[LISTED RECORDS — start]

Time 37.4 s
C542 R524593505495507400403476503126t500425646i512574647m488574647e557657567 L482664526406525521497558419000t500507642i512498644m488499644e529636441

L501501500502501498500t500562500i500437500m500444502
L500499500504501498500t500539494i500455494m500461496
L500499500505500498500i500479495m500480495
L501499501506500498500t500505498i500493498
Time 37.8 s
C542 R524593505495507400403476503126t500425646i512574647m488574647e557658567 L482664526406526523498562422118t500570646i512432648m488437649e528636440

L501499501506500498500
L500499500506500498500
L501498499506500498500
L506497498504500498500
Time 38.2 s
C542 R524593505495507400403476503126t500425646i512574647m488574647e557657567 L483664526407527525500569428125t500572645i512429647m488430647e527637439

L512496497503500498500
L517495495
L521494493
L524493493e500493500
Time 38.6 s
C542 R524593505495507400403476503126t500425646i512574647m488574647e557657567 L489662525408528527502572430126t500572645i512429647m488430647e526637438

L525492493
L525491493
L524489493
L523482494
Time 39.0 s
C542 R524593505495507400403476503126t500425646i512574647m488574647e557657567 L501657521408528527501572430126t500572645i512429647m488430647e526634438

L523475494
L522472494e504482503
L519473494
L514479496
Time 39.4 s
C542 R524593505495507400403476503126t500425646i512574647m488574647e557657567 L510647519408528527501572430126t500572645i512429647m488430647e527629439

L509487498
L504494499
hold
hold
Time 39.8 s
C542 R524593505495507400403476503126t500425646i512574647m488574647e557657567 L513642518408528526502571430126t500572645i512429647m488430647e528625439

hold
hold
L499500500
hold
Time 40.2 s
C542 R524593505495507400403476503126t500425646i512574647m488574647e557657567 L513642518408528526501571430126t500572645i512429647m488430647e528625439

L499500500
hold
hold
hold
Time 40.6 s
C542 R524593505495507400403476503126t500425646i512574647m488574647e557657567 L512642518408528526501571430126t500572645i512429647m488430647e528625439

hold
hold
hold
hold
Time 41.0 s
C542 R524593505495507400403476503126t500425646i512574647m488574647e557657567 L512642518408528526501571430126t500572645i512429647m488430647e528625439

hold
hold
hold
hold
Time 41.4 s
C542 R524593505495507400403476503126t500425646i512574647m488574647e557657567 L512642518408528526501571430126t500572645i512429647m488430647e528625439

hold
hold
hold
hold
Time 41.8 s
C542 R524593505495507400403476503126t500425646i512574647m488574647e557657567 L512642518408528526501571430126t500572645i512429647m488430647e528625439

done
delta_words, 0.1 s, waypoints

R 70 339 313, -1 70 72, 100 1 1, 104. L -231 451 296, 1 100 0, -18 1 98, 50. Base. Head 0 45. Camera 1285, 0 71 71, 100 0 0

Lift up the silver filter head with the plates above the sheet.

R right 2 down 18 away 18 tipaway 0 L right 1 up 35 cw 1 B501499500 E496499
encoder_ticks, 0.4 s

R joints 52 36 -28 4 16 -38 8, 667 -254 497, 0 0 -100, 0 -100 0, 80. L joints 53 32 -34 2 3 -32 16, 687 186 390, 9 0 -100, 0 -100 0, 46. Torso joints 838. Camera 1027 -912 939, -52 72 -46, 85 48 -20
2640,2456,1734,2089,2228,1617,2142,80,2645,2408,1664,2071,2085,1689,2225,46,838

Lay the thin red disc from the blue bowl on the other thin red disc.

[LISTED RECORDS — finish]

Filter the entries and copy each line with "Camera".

R 70 339 313, -1 70 72, 100 1 1, 104. L -231 451 296, 1 100 0, -18 1 98, 50. Base. Head 0 45. Camera 1285, 0 71 71, 100 0 0
R joints 52 36 -28 4 16 -38 8, 667 -254 497, 0 0 -100, 0 -100 0, 80. L joints 53 32 -34 2 3 -32 16, 687 186 390, 9 0 -100, 0 -100 0, 46. Torso joints 838. Camera 1027 -912 939, -52 72 -46, 85 48 -20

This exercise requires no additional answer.